When presenting the trial findings at the American Society of Clinical Oncology Virtual Plenary Series, Atkins also explained that 100 patients died while on the trial – 62 of them were randomized to receive the BRAF/MEK inhibitor combination first. Those who did die on the immunotherapy-first treatment plan tended to have poorer prognoses.
“The data safety monitoring committee felt that there was a clinically meaningful difference in overall survival and recommended that the study be closed to approval and patients on first-line (Tafinlar/Mekinist) given the option to switch to Arm D, (Yervoy/Opdivo) without the need for disease progression,” Atkins said in his presentation.
Looking forward, Atkins said that these findings should help to inform treatment decisions for patients with advanced BRAFV600-mutant melanoma, as well as other cancer types.
“This trial should provide clearer guidance to clinicians on when to administer particular treatments,” Atkins said. “While this trial focuses on melanoma, it could have significant implications for the treatment of other forms of cancer where immunotherapies are increasingly part of treatment regimens.”

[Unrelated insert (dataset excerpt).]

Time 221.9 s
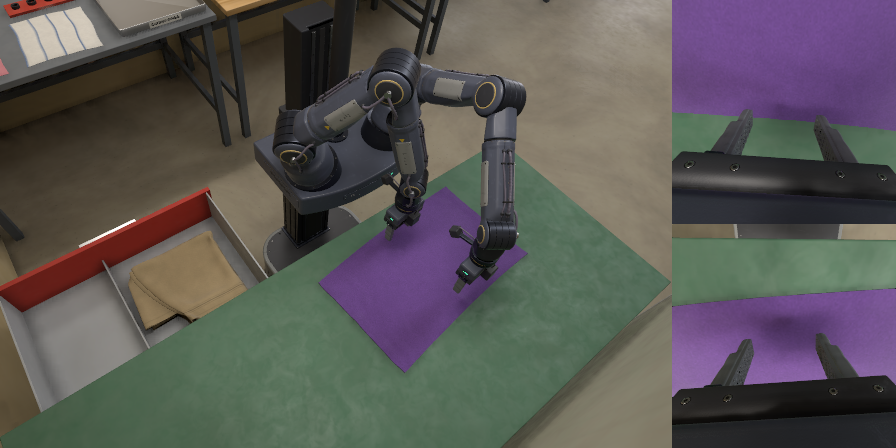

However, more research is needed, especially for the subset of patients who do not benefit as much as others on immunotherapy.
“One conundrum in the data showed that some patients don’t do well on initial immunotherapy treatments, and for some reason switching to targeted therapies did not help,” says Atkins. “We are focusing on trying to determine why there was no benefit for this small group of patients.”